Through carefully structured activities, we learned how groups of people respond to each other and develop over time, how their confidence grows and how different characters take on different roles. We also learned about ourselves, and how we would need to adapt and change if we were to help others to find their own voices and develop the confidence to suggest their own solutions and make their own decisions. Although none of us knew each other at the start of the course, through praying, eating and working together towards our common goal, we became remarkably close and felt safe in each other's company. At the end of the third day, we left feeling inspired and empowered.

In January, we reconvened for a single day. Christmas had passed, with all its busyness and excitement, and several of us were feeling a bit wobbly and in need of reassurance about what we had taken on. Once again, our doubts were dispelled as we looked at the more practical aspects of setting up a group, and explored the merits of different parenting resources.

Now to set up a group!

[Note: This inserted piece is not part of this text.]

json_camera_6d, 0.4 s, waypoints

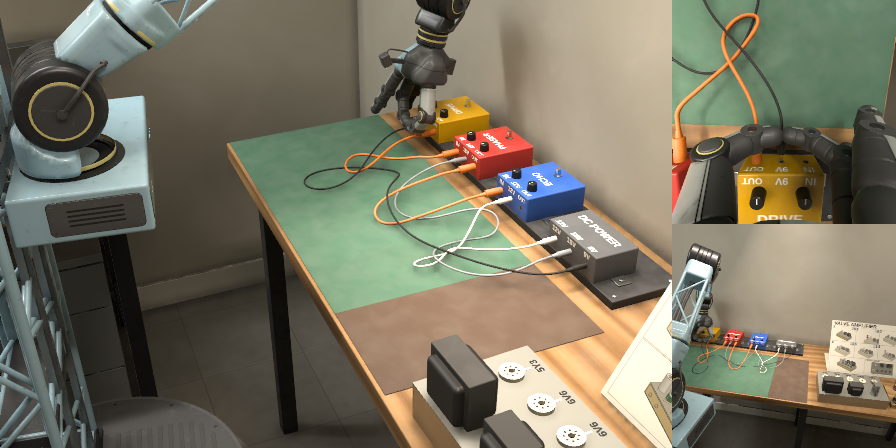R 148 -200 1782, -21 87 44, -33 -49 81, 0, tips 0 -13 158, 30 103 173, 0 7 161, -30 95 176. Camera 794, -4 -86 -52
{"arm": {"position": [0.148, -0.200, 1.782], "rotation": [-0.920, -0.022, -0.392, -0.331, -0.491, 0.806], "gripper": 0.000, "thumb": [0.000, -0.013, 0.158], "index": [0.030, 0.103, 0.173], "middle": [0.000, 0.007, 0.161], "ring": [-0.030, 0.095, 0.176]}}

As we returned home, Vanessa and I discussed possible avenues for reaching parents. I live in a Warwickshire village and have links with the local school so felt this would be the best place to start. Vanessa, on the other hand, would be exploring possibilities through her church and Mothers’ Union connections. I approached our head teacher, who was very enthusiastic, and over time we agreed that the best group to target would be parents of nursery and reception children. In June I sent out an initial flier to test for interest among parents. There was not a single response! At the same time, unbeknown to me, Vanessa was discovering that although parents were happy to chat about the challenges of parenting informally, they were reluctant to commit to a weekly group. There appeared to be a stigma attached to ‘parenting courses’ - people immediately felt threatened, as though they were being criticised for their parenting.


Feeling rather disheartened, Vanessa emailed me to ask how I was getting on. We decided to work together and planned an introductory session at my local school in September. To our delight, seven mums and their toddlers attended this session, and an eighth joined the group shortly afterwards. We planned our sessions carefully, with the invaluable support of Karen, our local Parent Facilitator Coordinator. We chose what we felt would be the most accessible and useful activities and did our best to be reassuring and to ‘facilitate’ rather than take on the role of ‘teacher’ - something I knew I had to work hard at! The parents themselves were so encouraging, and were very grateful and excited by what they were discovering, such as the positive effects of listening to and encouraging their little ones.

But they weren’t the only ones who were learning. We made mistakes, such as planning too many activities, which left the mums less time for discussion - the part they enjoyed and found most valuable. However, by evaluating each session, we were able to see where we had gone wrong and could avoid making the same mistakes again. At the end, the mums said they had found the course valuable in many ways, not just for improving their skills but helping them gain confidence as parents. Also (and possibly more importantly) they have become friends with each other, having previously felt very isolated and alone.

I am so grateful to Mothers’ Union for giving me this opportunity. And what’s more, we have been approached to run another group next term!